Unbiased next-generation sequencing (NGS) is emerging as an attractive approach for the detection of pathogens in different types of samples, including clinical specimens. NGS applied to microbial diagnosis ideally should allow the amplification and analysis of any type of genetic material present in the clinical sample with a dose-independent efficiency, without the need to design specific primers to preamplify target sequences. Because random/unbiased amplification amplifies the host nucleic acids along with the microbial ones, searching for the microbial nucleic acids is like looking for a needle in a haystack. Indeed, even though different strategies have been developed to either enrich the samples with microorganism nucleic acids or to decrease the amount of the host nucleic acids [5], the level of host background still limits the sensitivity of NGS in pathogen discovery. Moreover, the choice of the NGS platform is crucial, with read length and number of sequences generated per runs as key parameters guiding the selection [6].
Taking into account these aspects, the potentiality of unbiased NGS in recovering genetic material of unknown pathogens, especially viruses, has been already proven [5].

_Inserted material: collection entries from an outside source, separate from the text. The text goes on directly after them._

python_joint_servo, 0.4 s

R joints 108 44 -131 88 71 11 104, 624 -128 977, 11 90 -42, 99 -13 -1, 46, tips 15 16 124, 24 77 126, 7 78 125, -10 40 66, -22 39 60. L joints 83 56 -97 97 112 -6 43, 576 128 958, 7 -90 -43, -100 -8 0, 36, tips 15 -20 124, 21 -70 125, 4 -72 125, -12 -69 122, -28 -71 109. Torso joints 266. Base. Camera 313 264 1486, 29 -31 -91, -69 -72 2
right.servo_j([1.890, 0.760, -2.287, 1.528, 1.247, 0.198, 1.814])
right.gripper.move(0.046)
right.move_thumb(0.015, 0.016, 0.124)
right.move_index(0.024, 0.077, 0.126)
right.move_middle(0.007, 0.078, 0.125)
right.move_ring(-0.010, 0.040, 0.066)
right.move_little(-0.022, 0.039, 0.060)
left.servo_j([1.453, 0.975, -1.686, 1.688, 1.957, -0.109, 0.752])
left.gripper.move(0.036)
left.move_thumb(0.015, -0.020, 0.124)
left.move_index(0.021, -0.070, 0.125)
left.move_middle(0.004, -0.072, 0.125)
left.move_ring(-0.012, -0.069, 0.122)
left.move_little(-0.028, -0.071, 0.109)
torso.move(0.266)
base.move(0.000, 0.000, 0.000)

In the present issue of Clinical Infectious Diseases, 2 different articles, one by Brown et al [7] and one by Naccache et al [8], address the problem of the diagnosis of unexplained encephalitis in 2 immunocompromised patients, an 18-month-old boy and a 42-year-old man, respectively, by employing an unbiased NGS approach.
In both cases, high-throughput RNA sequencing (RNA-Seq, Illumina Miseq) allowed the identification of a novel astrovirus, HAstV-VA1/HMO-C-UK1, as the potential causative agent of the fatal encephalitis.
Astroviruses are nonenveloped, single-stranded RNA viruses, commonly associated with gastroenteritis in humans and only recently reported as possible causative agents of encephalitis [9, 10]. In one case, the patient was found to be infected by HAstV-SG, an astrovirus of the VA/HMO clade [9]. In the second case, the human astrovirus 4 was detected in the brain tissues by reverse transcription (RT) PCR [10]. In both cases, the patients were severely immunocompromised.
These studies, along with the 2 reported in this issue of Clinical Infectious Diseases, suggest that the spectrum of causative agents associated with encephalitis should be expanded to astroviruses, at least in immunocompromised patients.
The work by Brown et al [7] and by Naccache et al [8] further supports the high potential of unbiased NGS in recovering novel viruses from clinical samples of patients suffering from diseases of unknown etiology. However, as recognized by both teams of authors, challenges still need to be faced before NGS can become fully exploitable at the clinical laboratory level.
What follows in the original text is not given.